Ultimately, it was Mrs. Darling’s acceptance of Wendy’s stories – and by extension, Wendy’s newly formed adolescent identity – into the narrative of the Darling family that resolved Wendy’s crisis. Mrs. Darling offered to take Peter in as a foster child, symbolically opening the door for Wendy to carry her childhood play-world forward into her adulthood. Of course, the offer was necessarily rebuffed by Wendy’s vision of the boy whose biggest fear was that someone “is going to catch me and make me a man” (Barrie, 230; ch. 17). In an attempt at negotiation, Wendy makes one last attempt to bring her budding adulthood back into her fantasy world, requesting permission to fly away and take care of Peter forever, but Mrs. Darling puts her foot down at such regression:
‘Certainly not. I have got you home again, and I mean to keep you.’
‘But he does so need a mother.’
‘So do you, my love.’
(Barrie, 231; ch. 17)
In this exchange, Mrs. Darling reveals a more appropriate way for Wendy to carry her childhood forward into her adolescence, acknowledging that despite Wendy’s need to now abandon certain childhood fantasies, she need not renounce her role as daughter. Mrs. Darling even allows for slowing Wendy’s maturation a bit further, suggesting that once a year, on the anniversary of their resolution, Wendy may visit with Peter. In revisiting the case, Barrie noted that Wendy abandoned her “visits” with her old friend after only one year, with no hindrance to her overall rate of maturation. “In the end she grew up of her own free will a day quicker than other girls” (Barrie, 232; ch. 17).
As a post-script to this case study, it is worth noting that many years later, Wendy was in fact faced by a similar crisis in raising her own daughter, Jane. Based on her own therapy, “Wendy let them fly away together” (Barrie, 242; ch. 17), allowing Jane to indulge in her fantasies with an eye to the developmental issues at hand. Treating Jane’s daydream as a sort of organic play-therapy, Wendy integrated Jane’s own fears of growing into her parenting style, continuing the family history of producing “common grown-up[s]” (Barrie, 242; ch. 17) who in turn become successful parents of their own children.
Works Cited
Barrie, J.M. Peter Pan. London: Puffin Books, 1994.
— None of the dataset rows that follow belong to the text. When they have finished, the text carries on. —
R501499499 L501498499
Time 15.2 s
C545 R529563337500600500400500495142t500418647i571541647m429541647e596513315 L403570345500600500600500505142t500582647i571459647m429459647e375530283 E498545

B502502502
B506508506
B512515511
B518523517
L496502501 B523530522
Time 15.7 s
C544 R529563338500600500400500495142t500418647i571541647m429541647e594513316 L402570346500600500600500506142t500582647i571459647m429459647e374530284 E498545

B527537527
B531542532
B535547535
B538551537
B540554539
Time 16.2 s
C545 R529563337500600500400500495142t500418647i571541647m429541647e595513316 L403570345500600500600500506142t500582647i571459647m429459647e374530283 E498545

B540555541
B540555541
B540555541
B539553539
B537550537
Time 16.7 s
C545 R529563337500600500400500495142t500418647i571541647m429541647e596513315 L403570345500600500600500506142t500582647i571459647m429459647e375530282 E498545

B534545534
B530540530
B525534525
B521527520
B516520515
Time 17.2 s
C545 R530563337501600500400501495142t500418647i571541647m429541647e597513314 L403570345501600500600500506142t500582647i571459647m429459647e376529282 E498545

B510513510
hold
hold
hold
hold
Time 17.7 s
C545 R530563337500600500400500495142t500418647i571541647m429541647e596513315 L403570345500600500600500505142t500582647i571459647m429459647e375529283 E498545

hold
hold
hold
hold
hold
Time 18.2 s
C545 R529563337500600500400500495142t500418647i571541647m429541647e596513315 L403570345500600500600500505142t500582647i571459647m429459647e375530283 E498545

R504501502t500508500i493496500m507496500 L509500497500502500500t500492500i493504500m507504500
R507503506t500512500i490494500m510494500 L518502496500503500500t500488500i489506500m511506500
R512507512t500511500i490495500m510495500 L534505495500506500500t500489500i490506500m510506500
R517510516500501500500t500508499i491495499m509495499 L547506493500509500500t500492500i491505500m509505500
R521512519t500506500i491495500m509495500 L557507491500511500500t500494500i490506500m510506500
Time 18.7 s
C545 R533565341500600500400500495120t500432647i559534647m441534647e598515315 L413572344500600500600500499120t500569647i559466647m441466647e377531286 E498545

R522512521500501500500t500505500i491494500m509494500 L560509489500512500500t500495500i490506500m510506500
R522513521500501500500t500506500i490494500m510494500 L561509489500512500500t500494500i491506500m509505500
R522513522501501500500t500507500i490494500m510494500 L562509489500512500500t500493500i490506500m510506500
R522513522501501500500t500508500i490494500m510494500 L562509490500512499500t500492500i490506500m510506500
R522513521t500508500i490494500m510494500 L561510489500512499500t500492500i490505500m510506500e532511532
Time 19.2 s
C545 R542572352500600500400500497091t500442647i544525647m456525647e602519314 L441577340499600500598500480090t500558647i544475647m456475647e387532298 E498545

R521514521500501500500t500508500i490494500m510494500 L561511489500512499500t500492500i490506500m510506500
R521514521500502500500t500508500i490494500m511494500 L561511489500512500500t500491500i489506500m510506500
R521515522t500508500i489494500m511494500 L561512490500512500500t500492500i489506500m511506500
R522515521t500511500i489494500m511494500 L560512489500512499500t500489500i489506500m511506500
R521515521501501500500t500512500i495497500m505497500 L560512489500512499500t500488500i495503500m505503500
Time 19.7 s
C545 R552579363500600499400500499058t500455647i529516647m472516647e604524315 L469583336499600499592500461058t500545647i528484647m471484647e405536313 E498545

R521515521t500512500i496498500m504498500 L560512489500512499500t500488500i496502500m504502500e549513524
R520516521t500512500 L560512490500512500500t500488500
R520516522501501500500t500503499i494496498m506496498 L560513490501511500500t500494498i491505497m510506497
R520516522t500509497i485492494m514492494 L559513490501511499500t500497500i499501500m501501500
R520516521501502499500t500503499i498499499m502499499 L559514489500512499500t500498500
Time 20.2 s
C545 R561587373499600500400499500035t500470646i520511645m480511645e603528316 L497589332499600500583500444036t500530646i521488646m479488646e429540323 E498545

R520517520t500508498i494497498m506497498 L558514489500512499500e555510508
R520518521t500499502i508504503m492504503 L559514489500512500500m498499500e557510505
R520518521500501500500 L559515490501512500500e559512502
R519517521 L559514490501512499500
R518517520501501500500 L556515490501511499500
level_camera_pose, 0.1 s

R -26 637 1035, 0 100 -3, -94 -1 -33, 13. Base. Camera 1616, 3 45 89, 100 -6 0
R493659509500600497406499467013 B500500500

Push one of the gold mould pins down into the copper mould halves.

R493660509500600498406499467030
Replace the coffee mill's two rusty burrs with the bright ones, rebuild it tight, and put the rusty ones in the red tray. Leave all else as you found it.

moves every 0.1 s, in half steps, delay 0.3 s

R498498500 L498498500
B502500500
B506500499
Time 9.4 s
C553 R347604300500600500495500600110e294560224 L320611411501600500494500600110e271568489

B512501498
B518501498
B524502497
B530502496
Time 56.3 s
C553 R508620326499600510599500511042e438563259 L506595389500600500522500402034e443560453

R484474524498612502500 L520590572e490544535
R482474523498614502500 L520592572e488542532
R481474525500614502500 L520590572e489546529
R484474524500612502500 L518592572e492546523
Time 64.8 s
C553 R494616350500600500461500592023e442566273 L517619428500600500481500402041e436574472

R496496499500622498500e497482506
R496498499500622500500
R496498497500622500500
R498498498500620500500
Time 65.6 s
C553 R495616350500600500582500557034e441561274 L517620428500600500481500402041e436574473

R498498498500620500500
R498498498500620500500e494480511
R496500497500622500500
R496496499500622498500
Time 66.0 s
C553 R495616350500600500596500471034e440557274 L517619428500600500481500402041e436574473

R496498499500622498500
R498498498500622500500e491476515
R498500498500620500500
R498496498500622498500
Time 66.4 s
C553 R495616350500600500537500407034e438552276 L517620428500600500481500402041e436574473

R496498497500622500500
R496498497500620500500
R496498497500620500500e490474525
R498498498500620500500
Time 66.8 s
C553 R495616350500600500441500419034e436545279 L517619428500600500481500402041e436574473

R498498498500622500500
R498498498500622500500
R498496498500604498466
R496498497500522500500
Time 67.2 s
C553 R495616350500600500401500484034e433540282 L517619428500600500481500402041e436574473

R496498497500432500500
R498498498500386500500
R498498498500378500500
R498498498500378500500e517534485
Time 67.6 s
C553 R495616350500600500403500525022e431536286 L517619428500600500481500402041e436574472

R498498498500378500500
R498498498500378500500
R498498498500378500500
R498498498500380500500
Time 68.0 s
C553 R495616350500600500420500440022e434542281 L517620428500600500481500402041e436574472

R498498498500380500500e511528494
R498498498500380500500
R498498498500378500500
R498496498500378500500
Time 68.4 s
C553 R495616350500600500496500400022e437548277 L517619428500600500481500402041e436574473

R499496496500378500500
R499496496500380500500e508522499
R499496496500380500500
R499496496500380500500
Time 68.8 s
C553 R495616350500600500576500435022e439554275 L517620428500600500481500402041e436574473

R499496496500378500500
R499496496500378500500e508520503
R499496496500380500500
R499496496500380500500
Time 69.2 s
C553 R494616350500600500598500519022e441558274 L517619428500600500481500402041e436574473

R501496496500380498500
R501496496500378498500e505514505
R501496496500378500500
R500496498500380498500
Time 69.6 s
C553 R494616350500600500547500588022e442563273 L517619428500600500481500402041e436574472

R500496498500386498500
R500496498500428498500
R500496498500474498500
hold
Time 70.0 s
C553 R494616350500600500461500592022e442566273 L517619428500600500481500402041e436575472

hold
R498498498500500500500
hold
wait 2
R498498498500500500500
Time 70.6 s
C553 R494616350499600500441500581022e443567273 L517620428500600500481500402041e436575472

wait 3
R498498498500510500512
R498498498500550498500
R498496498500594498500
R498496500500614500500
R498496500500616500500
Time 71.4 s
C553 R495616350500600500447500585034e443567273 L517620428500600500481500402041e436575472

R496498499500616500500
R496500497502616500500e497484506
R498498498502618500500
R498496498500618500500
—. Peter Pan (audio recording with members of the stage cast). Dir. John Burrell. Record adaptation by Henry Walsh. Columbia, CK 4312, 1950.
Erikson, Erik. The Erik Erikson Reader. Ed. Robert Coles. New York: W. W. Norton & Co, 2000.
Peter Pan. Dir. Hamilton Luske, Clyde Geronimi, and Wilfred Jackson. With the voices of Bobby Driscoll and Kathryn Beaumont. Disney, 1953.
Reimer, Joseph, Diana Pritchard Paolitto, and Richard H. Hersh. Promoting Moral Growth From Piaget to Kohlberg. 2nd ed. Prospect Heights: Waveland Press.